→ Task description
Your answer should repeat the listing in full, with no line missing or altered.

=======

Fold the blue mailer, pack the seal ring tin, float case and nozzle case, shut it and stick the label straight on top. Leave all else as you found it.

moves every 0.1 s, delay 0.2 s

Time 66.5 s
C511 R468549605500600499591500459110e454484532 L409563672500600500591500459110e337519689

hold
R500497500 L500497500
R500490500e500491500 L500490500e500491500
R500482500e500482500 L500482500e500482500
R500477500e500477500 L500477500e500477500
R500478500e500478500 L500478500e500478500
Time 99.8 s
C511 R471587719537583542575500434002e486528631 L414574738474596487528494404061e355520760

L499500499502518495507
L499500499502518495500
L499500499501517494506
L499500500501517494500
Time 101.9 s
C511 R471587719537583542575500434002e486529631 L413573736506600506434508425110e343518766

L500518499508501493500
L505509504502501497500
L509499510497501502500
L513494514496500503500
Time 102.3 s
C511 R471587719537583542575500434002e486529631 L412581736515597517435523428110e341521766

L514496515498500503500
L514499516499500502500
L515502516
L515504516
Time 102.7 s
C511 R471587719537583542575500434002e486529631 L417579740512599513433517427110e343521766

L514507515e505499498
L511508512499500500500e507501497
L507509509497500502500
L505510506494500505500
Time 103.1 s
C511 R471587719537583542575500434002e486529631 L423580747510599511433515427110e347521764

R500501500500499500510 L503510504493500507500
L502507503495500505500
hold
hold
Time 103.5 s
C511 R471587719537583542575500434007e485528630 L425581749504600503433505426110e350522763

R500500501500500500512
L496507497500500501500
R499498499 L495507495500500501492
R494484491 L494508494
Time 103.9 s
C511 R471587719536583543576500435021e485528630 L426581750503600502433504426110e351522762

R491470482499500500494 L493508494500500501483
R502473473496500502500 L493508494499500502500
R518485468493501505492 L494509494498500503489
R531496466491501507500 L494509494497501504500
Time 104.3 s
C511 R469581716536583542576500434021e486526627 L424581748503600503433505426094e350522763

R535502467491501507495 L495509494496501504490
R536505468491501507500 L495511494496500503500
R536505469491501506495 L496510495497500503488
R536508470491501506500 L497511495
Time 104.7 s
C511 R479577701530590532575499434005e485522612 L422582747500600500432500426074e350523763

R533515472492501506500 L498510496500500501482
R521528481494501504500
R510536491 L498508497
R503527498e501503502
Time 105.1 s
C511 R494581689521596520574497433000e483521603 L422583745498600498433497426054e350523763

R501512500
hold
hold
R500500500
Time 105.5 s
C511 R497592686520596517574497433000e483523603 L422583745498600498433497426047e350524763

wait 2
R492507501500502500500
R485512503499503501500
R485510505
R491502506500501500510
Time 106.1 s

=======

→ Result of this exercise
Fold the blue mailer, pack the seal ring tin, float case and nozzle case, shut it and stick the label straight on top. Leave all else as you found it.

moves every 0.1 s, delay 0.2 s

Time 66.5 s
C511 R468549605500600499591500459110e454484532 L409563672500600500591500459110e337519689

hold
R500497500 L500497500
R500490500e500491500 L500490500e500491500
R500482500e500482500 L500482500e500482500
R500477500e500477500 L500477500e500477500
R500478500e500478500 L500478500e500478500
Time 99.8 s
C511 R471587719537583542575500434002e486528631 L414574738474596487528494404061e355520760

L499500499502518495507
L499500499502518495500
L499500499501517494506
L499500500501517494500
Time 101.9 s
C511 R471587719537583542575500434002e486529631 L413573736506600506434508425110e343518766

L500518499508501493500
L505509504502501497500
L509499510497501502500
L513494514496500503500
Time 102.3 s
C511 R471587719537583542575500434002e486529631 L412581736515597517435523428110e341521766

L514496515498500503500
L514499516499500502500
L515502516
L515504516
Time 102.7 s
C511 R471587719537583542575500434002e486529631 L417579740512599513433517427110e343521766

L514507515e505499498
L511508512499500500500e507501497
L507509509497500502500
L505510506494500505500
Time 103.1 s
C511 R471587719537583542575500434002e486529631 L423580747510599511433515427110e347521764

R500501500500499500510 L503510504493500507500
L502507503495500505500
hold
hold
Time 103.5 s
C511 R471587719537583542575500434007e485528630 L425581749504600503433505426110e350522763

R500500501500500500512
L496507497500500501500
R499498499 L495507495500500501492
R494484491 L494508494
Time 103.9 s
C511 R471587719536583543576500435021e485528630 L426581750503600502433504426110e351522762

R491470482499500500494 L493508494500500501483
R502473473496500502500 L493508494499500502500
R518485468493501505492 L494509494498500503489
R531496466491501507500 L494509494497501504500
Time 104.3 s
C511 R469581716536583542576500434021e486526627 L424581748503600503433505426094e350522763

R535502467491501507495 L495509494496501504490
R536505468491501507500 L495511494496500503500
R536505469491501506495 L496510495497500503488
R536508470491501506500 L497511495
Time 104.7 s
C511 R479577701530590532575499434005e485522612 L422582747500600500432500426074e350523763

R533515472492501506500 L498510496500500501482
R521528481494501504500
R510536491 L498508497
R503527498e501503502
Time 105.1 s
C511 R494581689521596520574497433000e483521603 L422583745498600498433497426054e350523763

R501512500
hold
hold
R500500500
Time 105.5 s
C511 R497592686520596517574497433000e483523603 L422583745498600498433497426047e350524763

wait 2
R492507501500502500500
R485512503499503501500
R485510505
R491502506500501500510
Time 106.1 s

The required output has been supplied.